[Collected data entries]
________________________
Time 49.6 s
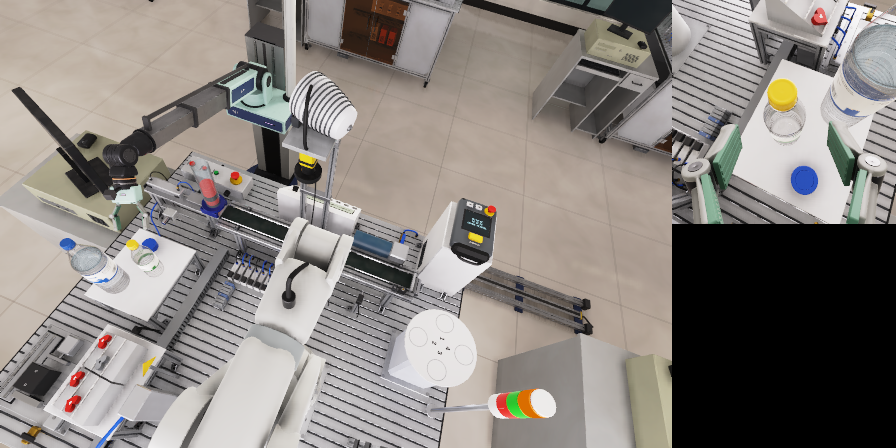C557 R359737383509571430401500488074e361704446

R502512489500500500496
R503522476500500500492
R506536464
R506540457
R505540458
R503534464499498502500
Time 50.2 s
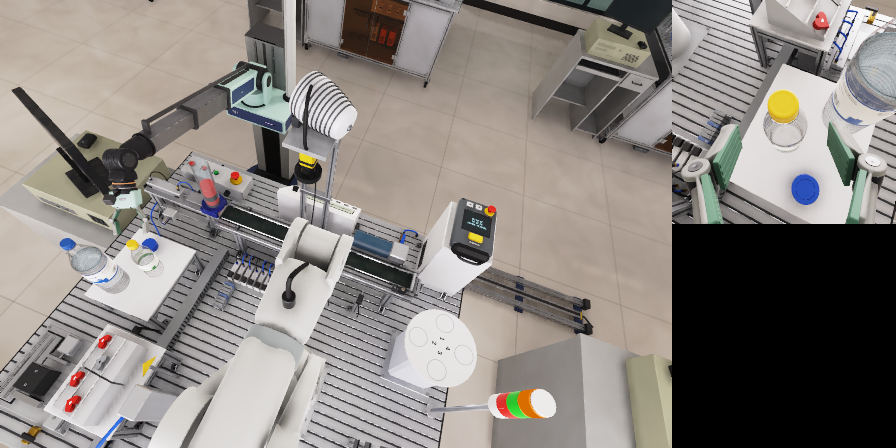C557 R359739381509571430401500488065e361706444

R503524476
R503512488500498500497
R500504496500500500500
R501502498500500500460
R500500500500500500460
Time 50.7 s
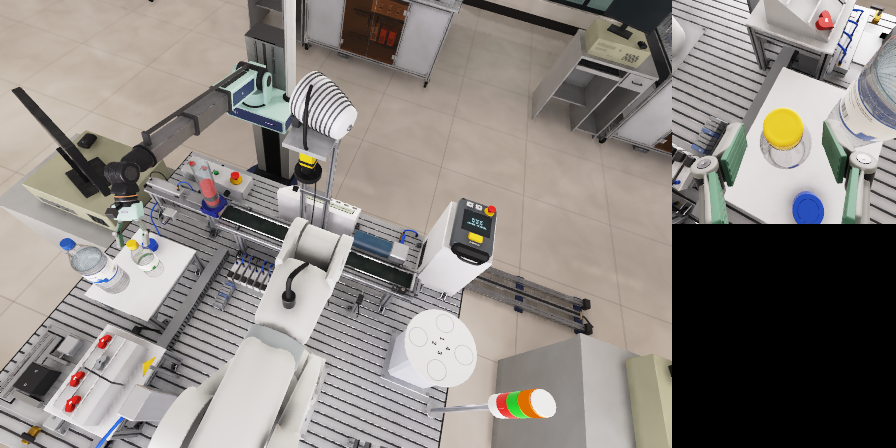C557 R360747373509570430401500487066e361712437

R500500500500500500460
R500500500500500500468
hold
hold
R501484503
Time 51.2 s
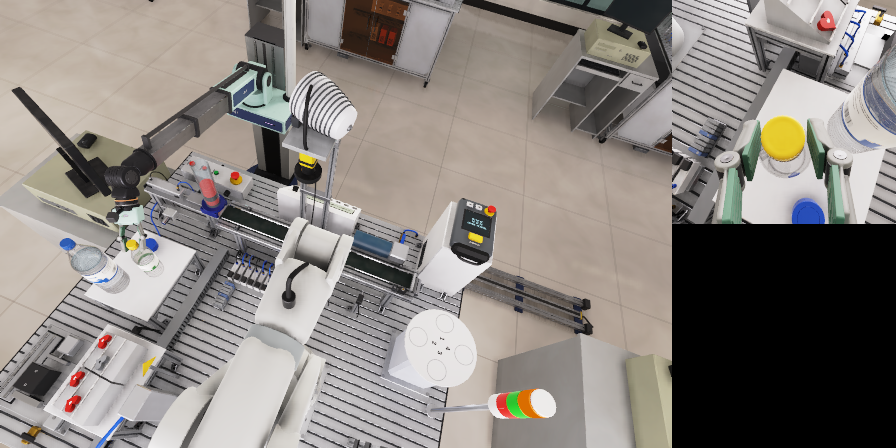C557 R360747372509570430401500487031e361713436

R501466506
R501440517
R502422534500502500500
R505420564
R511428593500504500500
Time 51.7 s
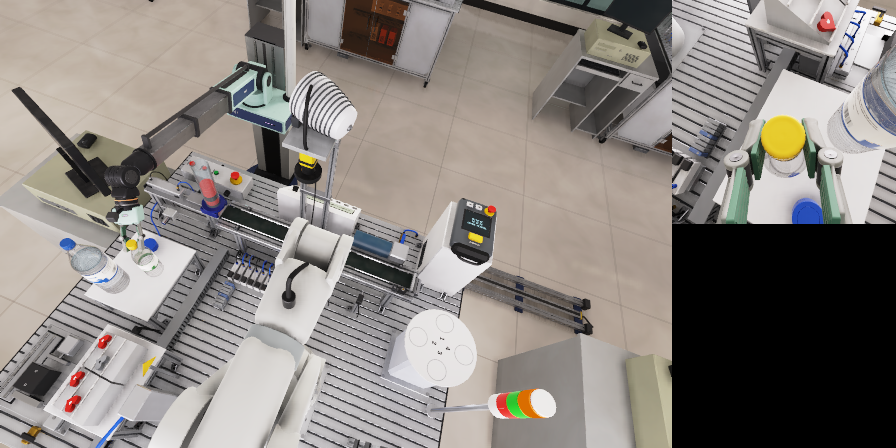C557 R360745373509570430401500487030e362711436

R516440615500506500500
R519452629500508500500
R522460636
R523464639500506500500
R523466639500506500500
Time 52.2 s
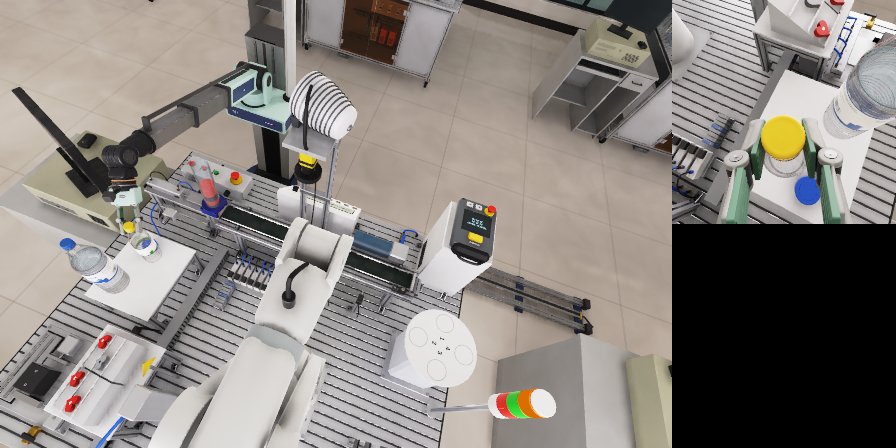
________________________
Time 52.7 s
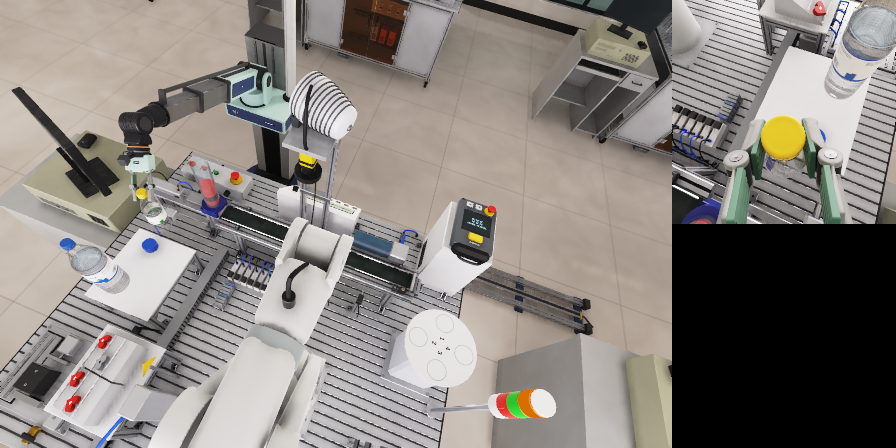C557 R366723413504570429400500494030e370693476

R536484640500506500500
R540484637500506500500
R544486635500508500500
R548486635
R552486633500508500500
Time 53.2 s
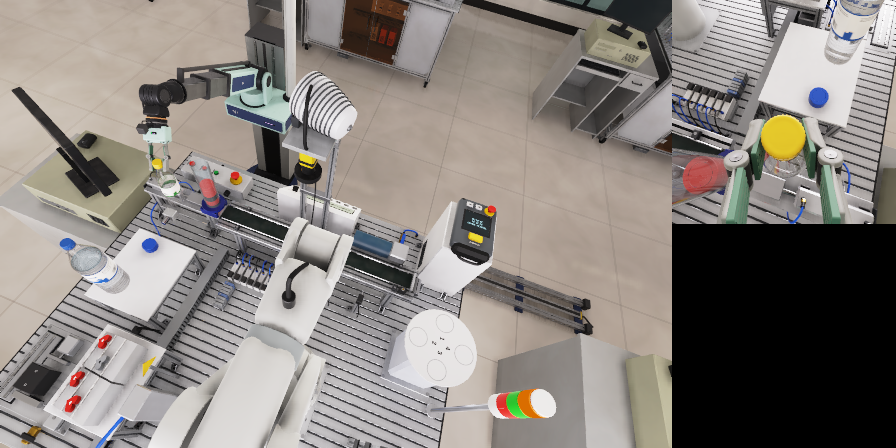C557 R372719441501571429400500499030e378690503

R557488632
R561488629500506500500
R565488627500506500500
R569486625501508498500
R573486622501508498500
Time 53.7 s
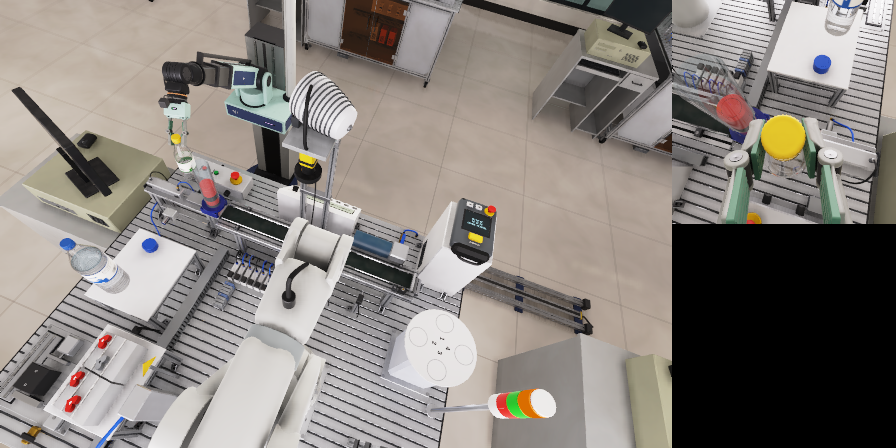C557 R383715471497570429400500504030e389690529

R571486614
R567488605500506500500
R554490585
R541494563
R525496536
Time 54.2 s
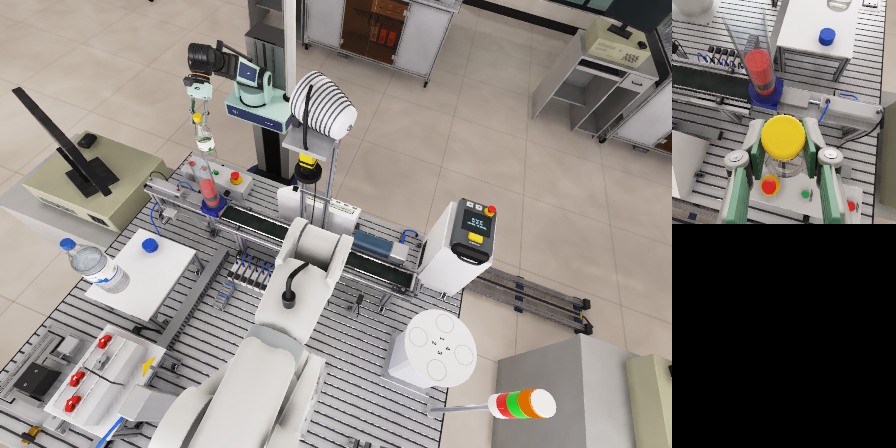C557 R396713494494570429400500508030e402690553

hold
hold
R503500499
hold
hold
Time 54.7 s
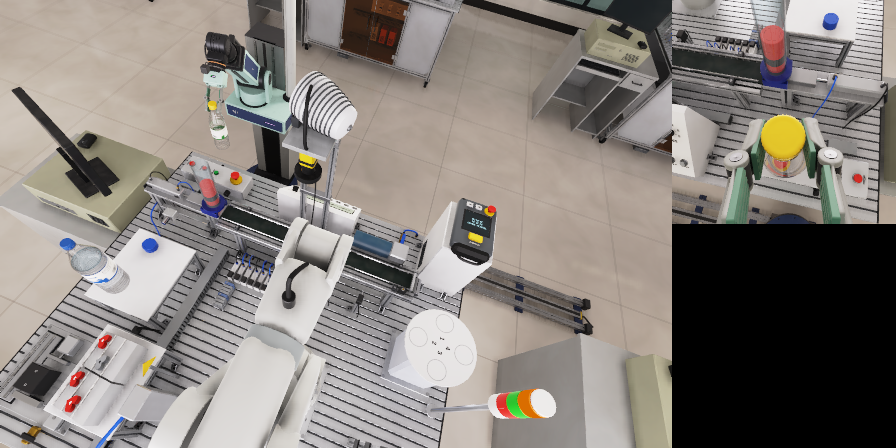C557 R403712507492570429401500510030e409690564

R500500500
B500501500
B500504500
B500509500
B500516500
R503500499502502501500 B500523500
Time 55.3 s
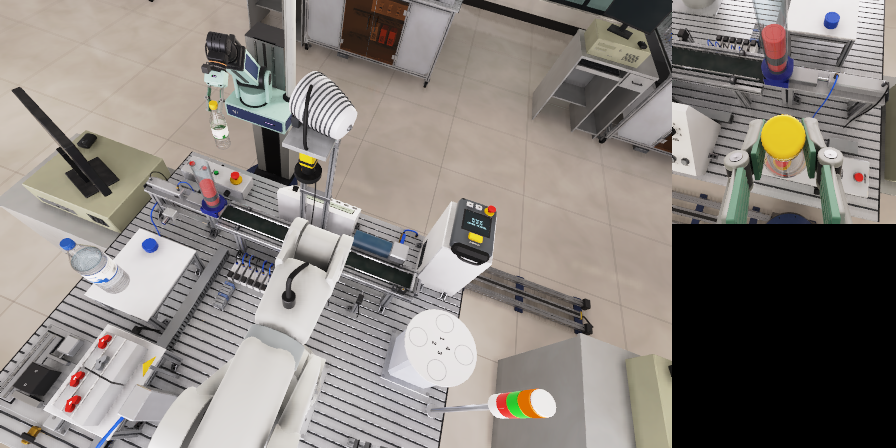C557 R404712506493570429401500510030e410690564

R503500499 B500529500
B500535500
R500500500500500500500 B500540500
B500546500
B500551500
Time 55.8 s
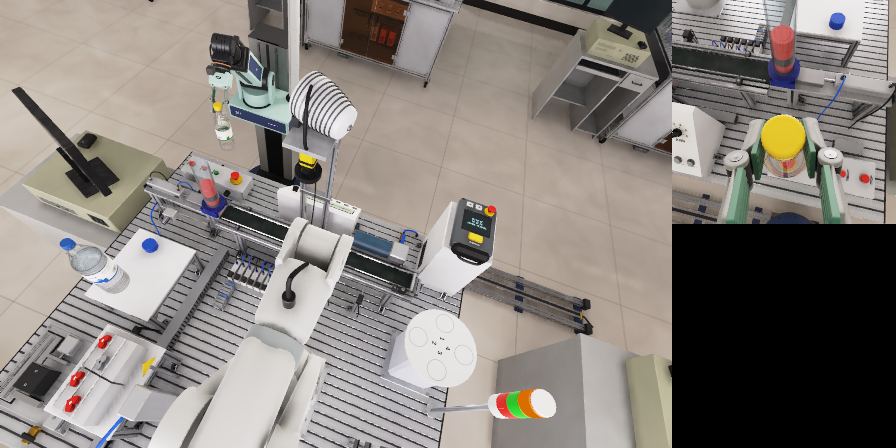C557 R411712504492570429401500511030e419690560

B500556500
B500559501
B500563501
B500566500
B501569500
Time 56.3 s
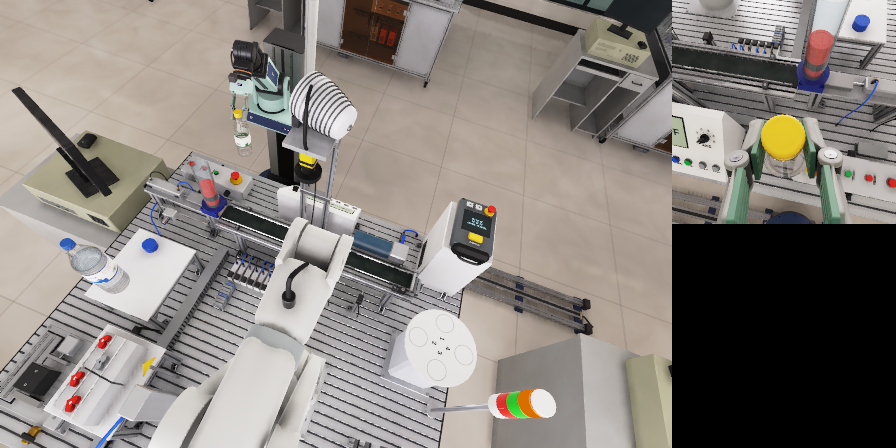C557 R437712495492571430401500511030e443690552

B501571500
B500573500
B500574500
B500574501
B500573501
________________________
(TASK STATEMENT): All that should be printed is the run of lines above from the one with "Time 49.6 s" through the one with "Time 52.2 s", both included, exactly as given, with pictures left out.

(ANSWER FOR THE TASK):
Time 49.6 s
C557 R359737383509571430401500488074e361704446

R502512489500500500496
R503522476500500500492
R506536464
R506540457
R505540458
R503534464499498502500
Time 50.2 s
C557 R359739381509571430401500488065e361706444

R503524476
R503512488500498500497
R500504496500500500500
R501502498500500500460
R500500500500500500460
Time 50.7 s
C557 R360747373509570430401500487066e361712437

R500500500500500500460
R500500500500500500468
hold
hold
R501484503
Time 51.2 s
C557 R360747372509570430401500487031e361713436

R501466506
R501440517
R502422534500502500500
R505420564
R511428593500504500500
Time 51.7 s
C557 R360745373509570430401500487030e362711436

R516440615500506500500
R519452629500508500500
R522460636
R523464639500506500500
R523466639500506500500
Time 52.2 s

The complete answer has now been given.